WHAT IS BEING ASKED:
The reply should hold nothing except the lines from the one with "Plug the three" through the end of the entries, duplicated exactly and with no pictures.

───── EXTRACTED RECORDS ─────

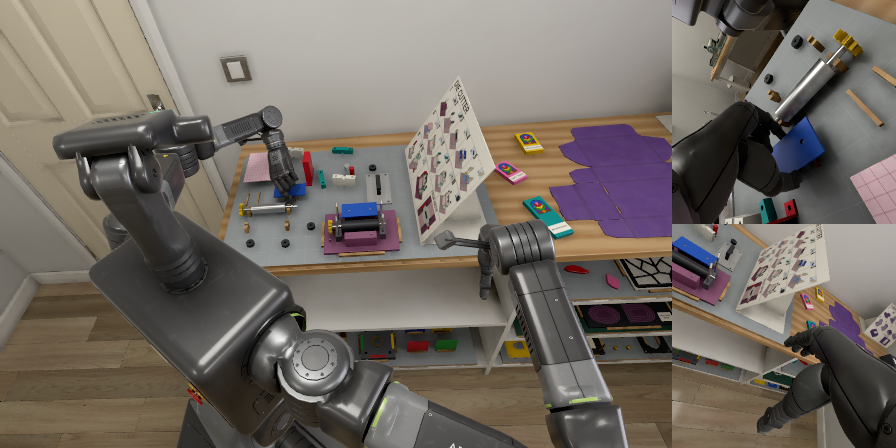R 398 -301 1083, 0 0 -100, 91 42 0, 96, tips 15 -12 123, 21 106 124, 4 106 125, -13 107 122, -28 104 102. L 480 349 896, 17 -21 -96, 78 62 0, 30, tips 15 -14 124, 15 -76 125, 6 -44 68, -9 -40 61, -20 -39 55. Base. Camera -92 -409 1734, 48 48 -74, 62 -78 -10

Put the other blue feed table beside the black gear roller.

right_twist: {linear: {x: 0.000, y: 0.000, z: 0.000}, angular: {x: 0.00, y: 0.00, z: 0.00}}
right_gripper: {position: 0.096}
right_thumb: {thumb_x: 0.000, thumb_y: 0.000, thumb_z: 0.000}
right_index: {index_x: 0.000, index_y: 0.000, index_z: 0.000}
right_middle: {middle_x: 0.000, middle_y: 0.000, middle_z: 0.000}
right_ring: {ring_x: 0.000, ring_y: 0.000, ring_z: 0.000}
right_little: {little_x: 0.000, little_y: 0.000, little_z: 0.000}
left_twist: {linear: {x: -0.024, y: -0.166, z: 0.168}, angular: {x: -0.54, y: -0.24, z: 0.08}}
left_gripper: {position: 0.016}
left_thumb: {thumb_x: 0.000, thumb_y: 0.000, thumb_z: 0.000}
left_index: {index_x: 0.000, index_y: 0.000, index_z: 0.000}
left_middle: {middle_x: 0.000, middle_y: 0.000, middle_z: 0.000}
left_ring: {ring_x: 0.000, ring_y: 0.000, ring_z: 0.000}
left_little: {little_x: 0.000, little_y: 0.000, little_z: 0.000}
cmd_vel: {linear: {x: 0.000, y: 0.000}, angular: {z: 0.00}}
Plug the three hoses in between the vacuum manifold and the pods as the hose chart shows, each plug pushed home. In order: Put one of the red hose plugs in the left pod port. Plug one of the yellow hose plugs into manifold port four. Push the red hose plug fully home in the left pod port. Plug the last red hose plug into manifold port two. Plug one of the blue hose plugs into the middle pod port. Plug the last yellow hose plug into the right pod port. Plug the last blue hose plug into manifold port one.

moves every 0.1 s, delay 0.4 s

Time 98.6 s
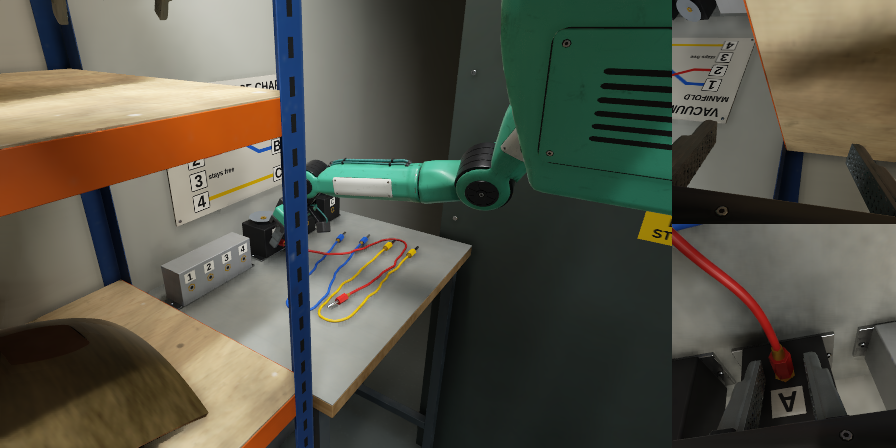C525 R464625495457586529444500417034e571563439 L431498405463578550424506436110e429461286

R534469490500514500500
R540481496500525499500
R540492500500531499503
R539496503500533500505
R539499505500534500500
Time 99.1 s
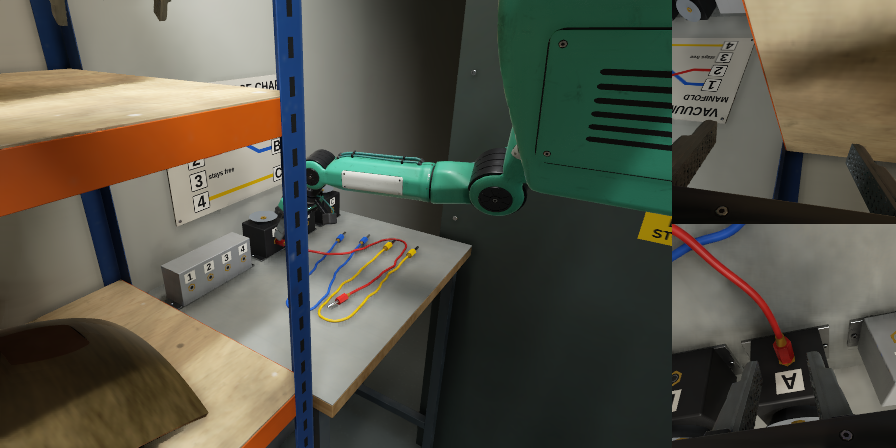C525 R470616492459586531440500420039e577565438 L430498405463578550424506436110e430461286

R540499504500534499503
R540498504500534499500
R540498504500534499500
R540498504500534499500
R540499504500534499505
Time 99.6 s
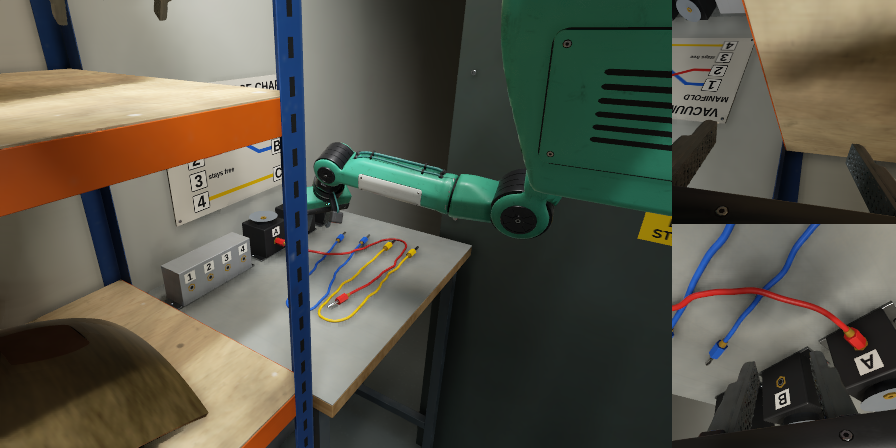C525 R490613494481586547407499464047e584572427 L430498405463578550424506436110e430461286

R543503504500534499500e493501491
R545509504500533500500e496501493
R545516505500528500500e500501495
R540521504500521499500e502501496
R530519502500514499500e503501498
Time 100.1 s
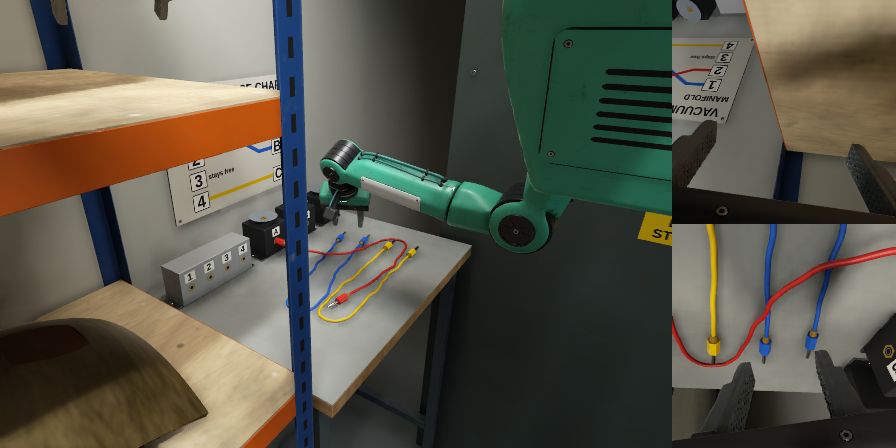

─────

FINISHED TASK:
Plug the three hoses in between the vacuum manifold and the pods as the hose chart shows, each plug pushed home. In order: Put one of the red hose plugs in the left pod port. Plug one of the yellow hose plugs into manifold port four. Push the red hose plug fully home in the left pod port. Plug the last red hose plug into manifold port two. Plug one of the blue hose plugs into the middle pod port. Plug the last yellow hose plug into the right pod port. Plug the last blue hose plug into manifold port one.

moves every 0.1 s, delay 0.4 s

Time 98.6 s
C525 R464625495457586529444500417034e571563439 L431498405463578550424506436110e429461286

R534469490500514500500
R540481496500525499500
R540492500500531499503
R539496503500533500505
R539499505500534500500
Time 99.1 s
C525 R470616492459586531440500420039e577565438 L430498405463578550424506436110e430461286

R540499504500534499503
R540498504500534499500
R540498504500534499500
R540498504500534499500
R540499504500534499505
Time 99.6 s
C525 R490613494481586547407499464047e584572427 L430498405463578550424506436110e430461286

R543503504500534499500e493501491
R545509504500533500500e496501493
R545516505500528500500e500501495
R540521504500521499500e502501496
R530519502500514499500e503501498
Time 100.1 s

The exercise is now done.